Example: "Platform must achieve 99.9% availability to meet enterprise client SLA commitments. Q2 priority is reducing public-facing attack surface to support the ongoing SOC 2 audit."
Constraint requirements describe the limits the architecture must operate within. Budget, headcount, compliance boundaries, change windows.
Example: "Annual infrastructure spend cannot exceed $600K including licensing. Engineering headcount capped at 20 FTEs through fiscal year."
Workspaces commonly skew heavily toward technical requirements and under-represent the other two. When that happens, blueprints describe what's technically possible without reflecting what's actually viable for the business. Cover all three types and Catio can evaluate tradeoffs the way your team would.
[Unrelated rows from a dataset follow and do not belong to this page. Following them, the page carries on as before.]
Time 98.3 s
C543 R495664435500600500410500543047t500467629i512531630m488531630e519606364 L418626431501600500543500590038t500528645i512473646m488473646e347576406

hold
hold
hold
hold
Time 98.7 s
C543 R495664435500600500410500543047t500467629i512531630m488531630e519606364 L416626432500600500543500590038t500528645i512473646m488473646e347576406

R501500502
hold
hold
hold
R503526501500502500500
Validate Scoping Through the Context Summary
Every blueprint Catio generates includes a Context Summary section that lists the context entries that informed it. This is your feedback loop for whether your scoping is working.
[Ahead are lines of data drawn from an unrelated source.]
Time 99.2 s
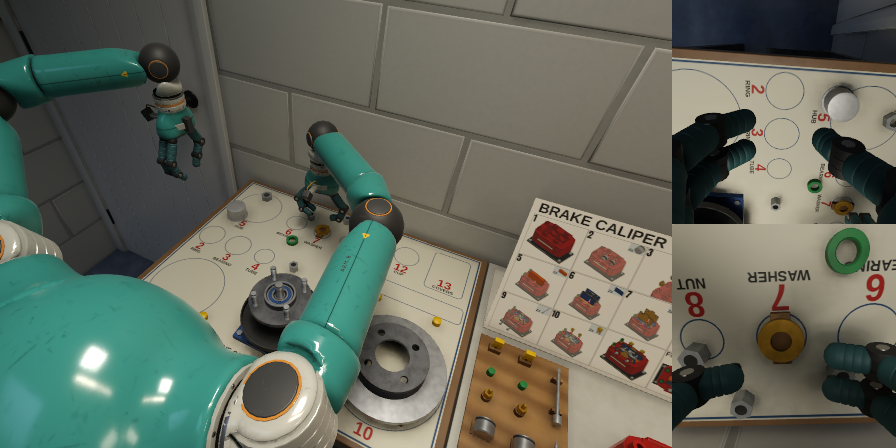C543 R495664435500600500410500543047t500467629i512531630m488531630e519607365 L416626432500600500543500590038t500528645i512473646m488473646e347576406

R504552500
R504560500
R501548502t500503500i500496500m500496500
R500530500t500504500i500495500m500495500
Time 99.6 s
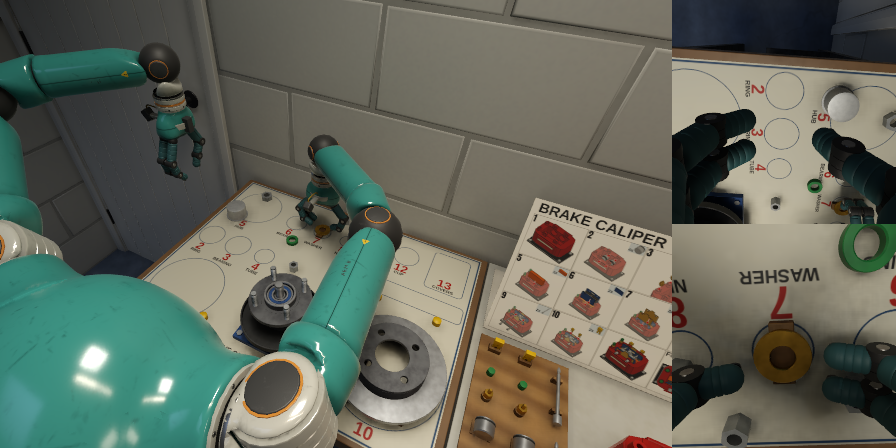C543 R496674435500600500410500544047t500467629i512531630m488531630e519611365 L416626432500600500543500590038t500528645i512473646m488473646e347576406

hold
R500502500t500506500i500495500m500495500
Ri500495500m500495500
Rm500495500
After generating a batch of blueprints, scan the Context Summary on each one and look for three patterns:
- Entries cited that do not apply to the workspace. This means the workspace is inheriting context from too broad a scope, or context from another part of the business has ended up in this workspace by mistake. Remove or re-scope the offending entries.
- The same one or two entries cited repeatedly across blueprints. This means your context is thin. Catio is evaluating your architecture against whatever requirements it has, even if that's a narrow slice. Identify which of the three requirement types (technical, business, constraint) are under-represented and add entries to fill the gap.
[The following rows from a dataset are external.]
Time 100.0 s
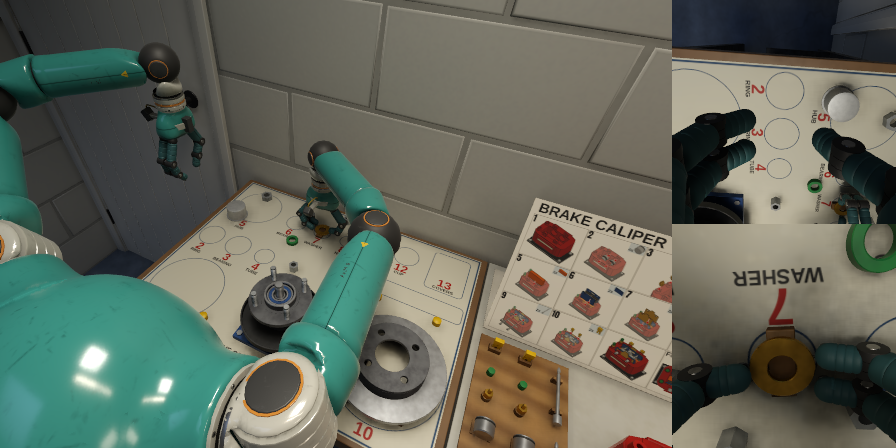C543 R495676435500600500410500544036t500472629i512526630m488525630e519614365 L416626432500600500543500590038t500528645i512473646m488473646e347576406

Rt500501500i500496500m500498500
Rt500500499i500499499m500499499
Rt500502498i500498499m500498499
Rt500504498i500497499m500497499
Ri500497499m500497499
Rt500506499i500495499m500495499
- Blueprints that cite no specific entries or cite only the most generic ones. This means your entries are too vague to anchor a blueprint. Rewrite them to be specific and measurable.
The Context Summary is the fastest way to distinguish a context problem from an architecture problem. If a blueprint feels off, check the entries it cited before assuming the engine got the architecture wrong.
Curate with Bookmarks Before Committing to Plans
Once blueprints are generating against a well-scoped workspace, use bookmarks and plans to manage what happens next. The two are deliberately separate stages.
Bookmarks are for the blueprints you want to keep visible without committing to them yet. Use them to:
- Maintain reference access to specific blueprints without repeated searches.
- Build a collection of high-impact architectural changes for team review.
- Hold blueprints that are promising but need validation, owner identification, or stakeholder alignment before moving forward.
Plans are for the blueprints you have decided to act on. Use them to:
- Group blueprints that belong to the same initiative or planning cycle.
- Track what's actively under consideration or scheduled for execution.
- Communicate scope to the team responsible for delivery.
A useful pattern is to bookmark broadly during review, then promote only the blueprints with clear ownership and intent into a plan. This keeps plans lean and actionable while bookmarks remain a working space for evaluation.
When a plan starts accumulating blueprints that have lost momentum, move them back to bookmarks or remove them entirely. Plans lose their value as a coordination tool when they become a catch-all.
Treat Context as Ongoing
Context is not a one-time configuration. Priorities shift, compliance requirements change, budgets move, and the architecture itself evolves. Blueprints are only as current as the context driving them, and the plans built on top of those blueprints inherit that same dependency.
A reasonable cadence is to review the context in each workspace at the start of a planning cycle (quarterly for most teams) and after any material change: a new compliance requirement, a budget revision, a leadership change, a significant architecture migration. Remove entries that no longer apply and add entries for anything newly relevant. Blueprints generated after the review will reflect the current state of the business, and the plans you build from them will reflect what your team can actually deliver against that state.